La expulsión de los mercaderes del templo

Francia se encuentra sumida en una profunda crisis política que ha dejado al descubierto la depreciación gradual de la autoridad del jefe del Estado y una profunda desunión entre el pueblo y sus representantes

Emmanuel Macron Francia

Todos los países pueden tener el triste privilegio de ver cómo se plasman en cada uno de ellos unos problemas que, en realidad, nos afectan a todos. Es lo que sucedió en 2008 en Estados Unidos con la quiebra de Lehman Brothers y el hundimiento del mercado inmobiliario; y luego les tocó el turno a España, Grecia y unos cuantos países más. Hoy es Francia la que se encuentra sumida en una profunda crisis política. Desde su reelección, el presidente Macron no dispone más que de una mayoría relativa en el Parlamento, pero las elecciones legislativas del año pasado, después de que él mismo disolviera la Cámara, han dejado tres bloques divididos e irreconciliables: la izquierda, fragmentada en varios grupos; el centro, hoy lleno de disensiones, debidas en gran parte a las ambiciones individuales, pero no por ello menos intensas; y la extrema derecha, cuya líder, de momento, está inhabilitada. En definitiva, hoy es Francia el país en el que se ha desencadenado la tormenta.

A primera vista, entre la crisis económica de 2008 y los problemas políticos actuales no parece haber ninguna relación. Sin embargo, si solo nos fijamos en lo que sucede estos días en París, no estamos entendiendo nada. Nos limitamos a hablar sin cesar sobre la falta de una “cultura del compromiso” en un entorno enardecido de división de opiniones. En realidad, para comprender lo que está pasando, debemos remontarnos a fechas algo más lejanas.
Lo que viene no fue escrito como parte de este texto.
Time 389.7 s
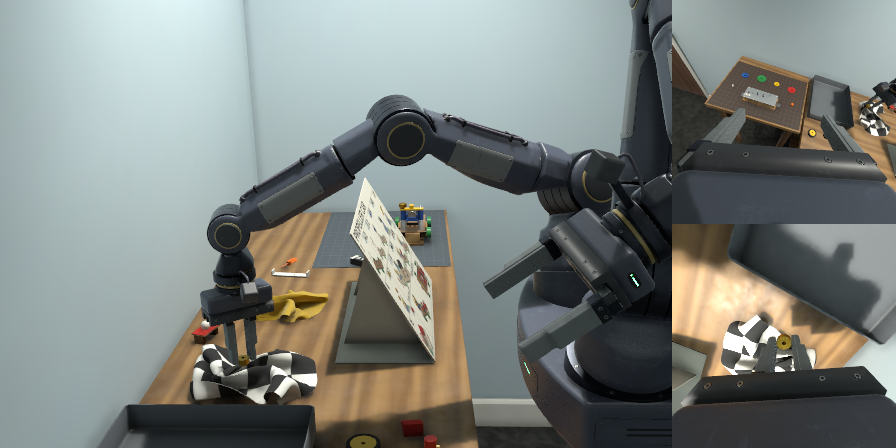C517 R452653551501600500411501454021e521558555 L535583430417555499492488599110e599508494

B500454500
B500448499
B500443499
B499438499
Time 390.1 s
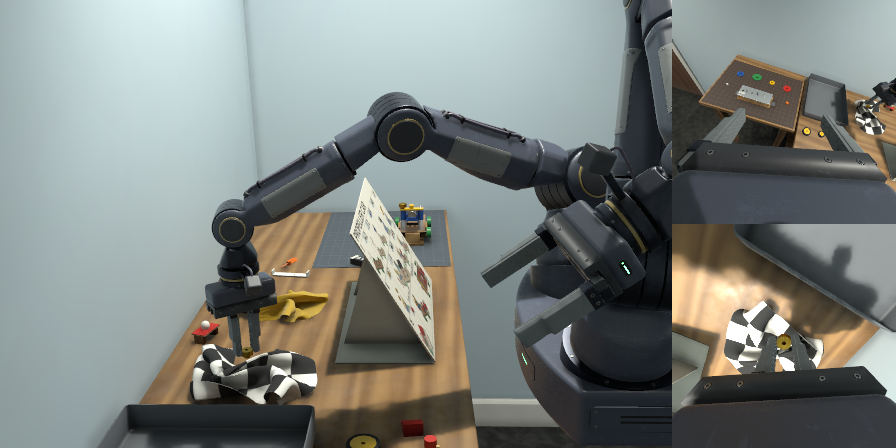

Desde hace unos 15 años, Francia ha vivido tres episodios institucionales preocupantes. En primer lugar, la derrota de Sarkozy en 2012 fue un fenómeno inusual. Hasta entonces, Valéry Giscard d’Estaing era el único presidente que no había logrado la reelección, en 1981; pero, en aquella ocasión, los hechos trascendentales fueron la victoria de François Mitterrand, la vuelta de la izquierda al poder después de 23 años y la drástica ruptura política. Por el contrario, en 2012, lo llamativo no fue el triunfo de los socialistas, sino la derrota de Sarkozy, que, en última instancia, perdió por culpa de sus políticas y su increíble arrogancia.

En ese caso, más que un cambio de Gobierno, lo que se manifestó fue el hartazgo. Que el candidato socialista fuera insustancial refuerza la hipótesis de que aquellos comicios no constituyeron una victoria de la izquierda, sino una derrota de la derecha. Es significativo que Sarkozy no consiguiera la reelección frente a un candidato tan anecdótico como François Hollande y que fuera el primer presidente saliente incapaz de ganar en la primera vuelta, a pesar de los ingentes fondos destinados a financiar su campaña electoral, que la justicia acabó sancionando posteriormente. Pero este no fue más que el primer episodio.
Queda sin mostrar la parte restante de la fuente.